= Natty Hollmann =

Argentine philanthropist (1939–2021)

Natty Hollmann (1939 – 26 July 2021), also known by her married name Natty Petrosino, was an Argentine philanthropist and humanitarian known for her advocacy and work for the indigent.

==Early life==
Hollmann was born in July 1939, in Bahía Blanca, Argentina, to Volga German parents. She became a successful fashion model in the 1960s, and acted in a number of minor roles in Argentine cinema and television, where one of her closest friends was Susana Giménez (later a ratings leader on Argentine television). She studied at the University of Buenos Aires, enrolling at the schools of Medicine and Sociology, and obtaining a degree in the latter discipline, following which she met a prominent local businessman. She became Natty Petrosino and settled into married life, having two children and living as a well-to-do housewife.

At the age of 28, however, an operation resulted in her being declared clinically dead, leading to a mystical experience from which she awakened, resolved to devote herself to the poor, leaving her upscale life and donating her estate to assist the indigent. She became interested, in particular, in the area's marginalized native peoples.

== Work as a humanitarian ==
Argentina, a country with a white majority and with a strong European influence, is also home to numerous communities of Aborigines who, for the most part, live in very poor conditions. She began her humanitarian labour among them, providing shelter and nutritional, medical, educational and other assistance with her own funds and through donations, living in a small recreational vehicle received as a gift.

She established the Saint Francis of Assisi Home for Pilgrims in 1978, extending the reach of her efforts to the mentally handicapped and homeless AIDS victims, and growing to serve an average of 7,000 hot meals daily. An encounter with the Argentine Ambassador in Russia also led to a stay in that country during the early 1990s, helping build housing during the turmoil that followed the collapse of the Soviet Union. She left the daily operation of the home to the local archdiocese in the mid 1990s, becoming an itinerant charity worker. Her travels took her to impoverished communities of Mapuches in Patagonia and Mendoza Province, Wichís in Chaco Province, and to Tucumán and Formosa Provinces (among the country's poorest), where she spent a decade. Followed by her mobile clinic, she and her assistants combated trypanosomiasis and completed numerous clinics, schools, wells, and homes, establishing a number of villages outright.

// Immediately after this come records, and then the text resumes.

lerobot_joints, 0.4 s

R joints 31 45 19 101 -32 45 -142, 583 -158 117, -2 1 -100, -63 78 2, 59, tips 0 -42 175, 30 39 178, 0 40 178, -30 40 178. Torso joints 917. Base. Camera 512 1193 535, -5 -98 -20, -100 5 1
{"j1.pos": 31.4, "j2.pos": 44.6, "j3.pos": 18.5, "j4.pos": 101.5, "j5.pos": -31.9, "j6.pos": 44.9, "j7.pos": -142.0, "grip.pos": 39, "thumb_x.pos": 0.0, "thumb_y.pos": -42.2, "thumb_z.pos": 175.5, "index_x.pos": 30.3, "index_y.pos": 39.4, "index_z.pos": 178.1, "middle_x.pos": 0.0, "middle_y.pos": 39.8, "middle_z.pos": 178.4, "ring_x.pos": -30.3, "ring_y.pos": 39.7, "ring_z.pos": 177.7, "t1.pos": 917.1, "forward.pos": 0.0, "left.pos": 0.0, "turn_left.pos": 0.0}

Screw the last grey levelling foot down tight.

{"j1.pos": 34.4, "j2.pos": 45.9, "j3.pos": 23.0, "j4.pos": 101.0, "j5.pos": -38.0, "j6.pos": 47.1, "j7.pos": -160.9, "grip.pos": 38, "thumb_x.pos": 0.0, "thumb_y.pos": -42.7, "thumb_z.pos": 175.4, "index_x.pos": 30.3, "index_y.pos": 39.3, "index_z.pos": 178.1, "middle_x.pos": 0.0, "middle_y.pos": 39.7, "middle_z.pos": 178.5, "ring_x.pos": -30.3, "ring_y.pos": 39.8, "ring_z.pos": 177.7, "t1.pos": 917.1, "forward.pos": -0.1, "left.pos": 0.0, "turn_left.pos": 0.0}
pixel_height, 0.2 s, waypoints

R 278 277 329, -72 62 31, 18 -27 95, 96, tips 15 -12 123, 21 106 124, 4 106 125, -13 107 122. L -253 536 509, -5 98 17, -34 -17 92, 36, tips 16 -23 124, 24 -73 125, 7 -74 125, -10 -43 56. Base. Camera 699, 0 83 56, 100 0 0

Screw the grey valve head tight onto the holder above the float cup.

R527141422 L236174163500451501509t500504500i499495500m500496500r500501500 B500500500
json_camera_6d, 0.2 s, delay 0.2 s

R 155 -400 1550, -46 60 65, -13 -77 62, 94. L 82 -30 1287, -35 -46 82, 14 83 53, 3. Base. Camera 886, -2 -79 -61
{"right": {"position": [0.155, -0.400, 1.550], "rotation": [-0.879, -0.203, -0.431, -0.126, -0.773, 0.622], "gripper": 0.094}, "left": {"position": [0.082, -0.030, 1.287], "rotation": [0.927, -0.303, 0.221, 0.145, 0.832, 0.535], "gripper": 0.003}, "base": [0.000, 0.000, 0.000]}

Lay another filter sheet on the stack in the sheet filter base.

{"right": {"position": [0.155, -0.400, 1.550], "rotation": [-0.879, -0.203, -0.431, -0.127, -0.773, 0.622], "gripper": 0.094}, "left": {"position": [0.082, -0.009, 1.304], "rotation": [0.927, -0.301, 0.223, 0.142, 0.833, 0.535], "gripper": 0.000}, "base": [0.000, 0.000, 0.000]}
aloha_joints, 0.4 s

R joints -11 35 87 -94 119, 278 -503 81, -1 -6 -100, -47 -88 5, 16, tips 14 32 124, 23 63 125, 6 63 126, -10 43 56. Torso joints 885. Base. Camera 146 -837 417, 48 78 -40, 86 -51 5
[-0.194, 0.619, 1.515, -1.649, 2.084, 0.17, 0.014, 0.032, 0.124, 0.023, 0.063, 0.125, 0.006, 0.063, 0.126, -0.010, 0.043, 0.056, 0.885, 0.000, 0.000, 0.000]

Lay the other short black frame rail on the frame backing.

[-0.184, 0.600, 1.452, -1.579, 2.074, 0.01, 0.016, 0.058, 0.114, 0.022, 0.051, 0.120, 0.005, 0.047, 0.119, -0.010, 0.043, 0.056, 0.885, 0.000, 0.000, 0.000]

Petrosino became known also for her animal rights advocacy, keeping scores of abandoned dogs and cats.

Her itinerant efforts nearly cost Petrosino her life. She was hospitalized for a life-threatening fever on at least one occasion, and during her travels, her Toyota pickup turned over in an accident. She and her companions survived, though hospitalization forced Petrosino to suspend her activities for the first time since their outset in 1978. Ultimately, she recovered, and her vehicle was replaced by a donation.

Petrosino was elected "International Woman of the Year" by the Autonomous Region of Valle d'Aosta, Italy, in 2006, and was named an Illustrious Citizen of Bahía Blanca on 14 December of that year.

Natty Hollmann Petrosino was nominated for the Nobel Peace Prize on 2 March 2009.

==Death==
Hollmann died from COVID-19 in Bahía Blanca, on 26 July 2021, during the COVID-19 pandemic in Argentina.